At 4 a.m., roiling walls of detritus were racing down all four creeks.
A few hundred feet above the Grokenberger house on Hot Springs Road, Montecito Creek didn't make the east turn it was supposed to at the channel to go under the little bridge. It pushed straight through the neighborhood.
From upstairs, the Grokenbergers' son, 27-year-old Billy, heard a crash below.
He had been videotaping the destruction from a window and continued filming as he walked down the stairs. Blackish mud four feet deep covered the bottom floor. The mud had come through the back and pushed out the front door, jambs and all. Outside, the river roared past, glowing orange under the light of the distant fire.

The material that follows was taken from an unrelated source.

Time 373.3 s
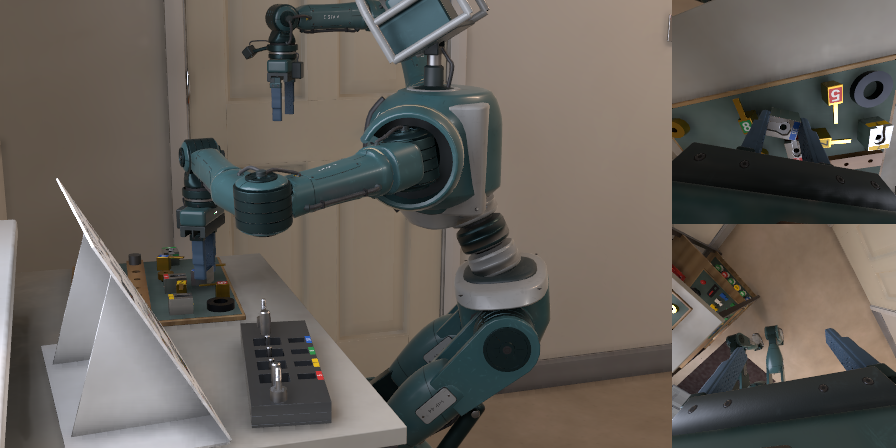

The home of their next-door neighbors to the north, the Cantins, was gone.
Behind them, their close friends, John McManigal and his son Connor woke up to noise. The only ones home, they stood next to each other as their house twisted, the roof opened up and the floor gave way. They clung to each other underwater, until the current ripped them apart.
Connor, 23, found himself racing downstream.
Other people were caught by the water also -- sucked under the current, bashed by rocks, snagged in giant root balls of trees.
Many were swept into San Ysidro Creek, a little over a mile to the northeast. The mudflow buried homes up to their eaves, packed the insides of some with timber and rocks, obliterated others.
Josie Gower had stacked two rows of sandbags around her home on East Valley Road, in the voluntary evacuation zone. The 69-year-old had an adventurous streak. She was a world traveler who met her ex-husband, a farmer from New Zealand, on a trip to the South Pacific. Having survived the Thomas fire last month made the predictions of this storm seem benign by comparison.